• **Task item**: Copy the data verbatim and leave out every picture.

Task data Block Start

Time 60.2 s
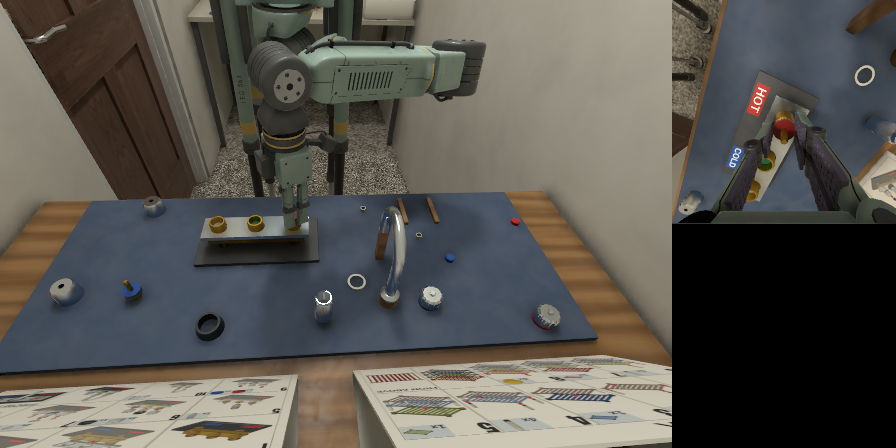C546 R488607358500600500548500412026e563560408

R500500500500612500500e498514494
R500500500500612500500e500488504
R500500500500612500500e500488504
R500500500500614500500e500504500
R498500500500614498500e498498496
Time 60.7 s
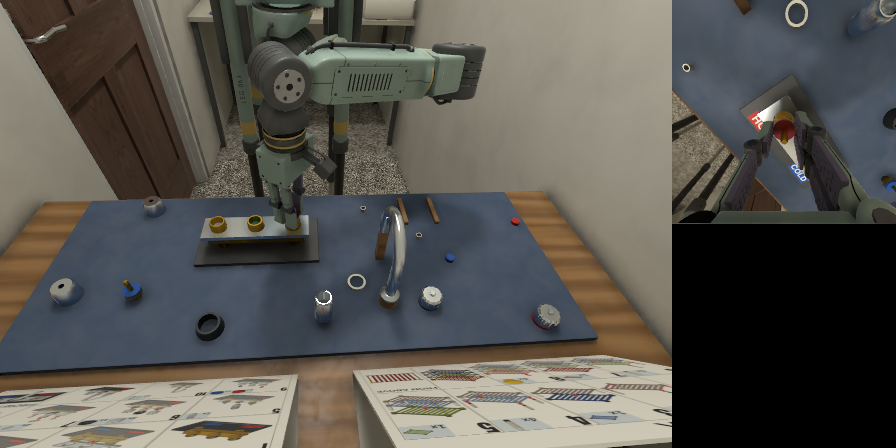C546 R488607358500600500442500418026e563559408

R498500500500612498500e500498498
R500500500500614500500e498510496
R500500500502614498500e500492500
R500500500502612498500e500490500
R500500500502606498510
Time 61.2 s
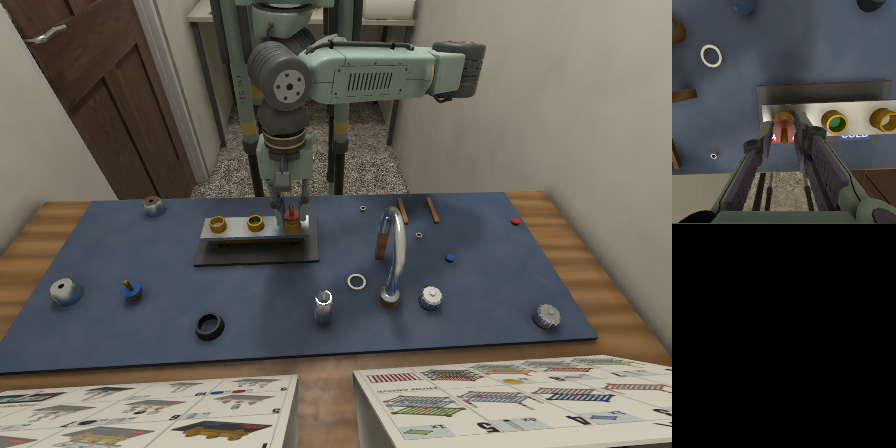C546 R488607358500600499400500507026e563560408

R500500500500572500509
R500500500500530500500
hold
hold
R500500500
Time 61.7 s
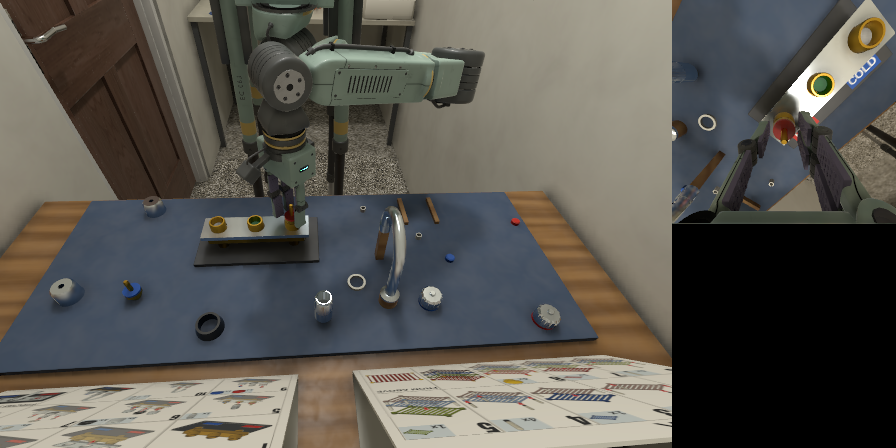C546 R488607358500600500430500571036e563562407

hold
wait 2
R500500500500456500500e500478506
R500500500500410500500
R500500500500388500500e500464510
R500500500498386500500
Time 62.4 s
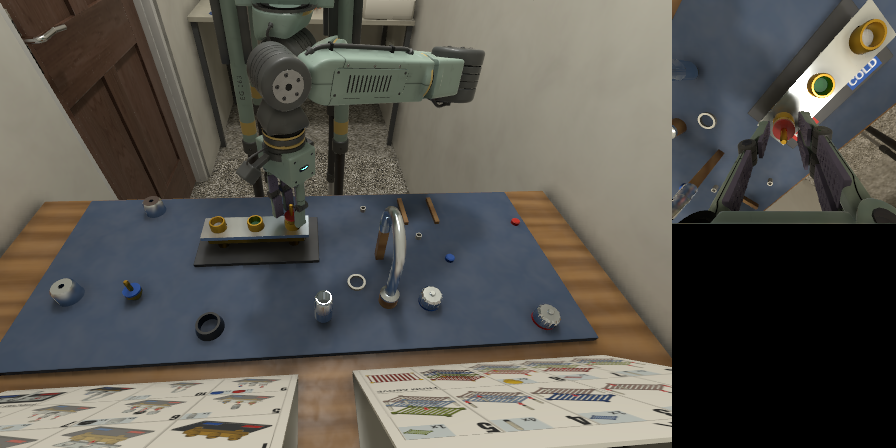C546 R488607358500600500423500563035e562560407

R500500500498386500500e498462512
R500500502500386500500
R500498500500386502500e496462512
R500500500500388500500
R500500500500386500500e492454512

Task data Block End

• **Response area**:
Time 60.2 s
C546 R488607358500600500548500412026e563560408

R500500500500612500500e498514494
R500500500500612500500e500488504
R500500500500612500500e500488504
R500500500500614500500e500504500
R498500500500614498500e498498496
Time 60.7 s
C546 R488607358500600500442500418026e563559408

R498500500500612498500e500498498
R500500500500614500500e498510496
R500500500502614498500e500492500
R500500500502612498500e500490500
R500500500502606498510
Time 61.2 s
C546 R488607358500600499400500507026e563560408

R500500500500572500509
R500500500500530500500
hold
hold
R500500500
Time 61.7 s
C546 R488607358500600500430500571036e563562407

hold
wait 2
R500500500500456500500e500478506
R500500500500410500500
R500500500500388500500e500464510
R500500500498386500500
Time 62.4 s
C546 R488607358500600500423500563035e562560407

R500500500498386500500e498462512
R500500502500386500500
R500498500500386502500e496462512
R500500500500388500500
R500500500500386500500e492454512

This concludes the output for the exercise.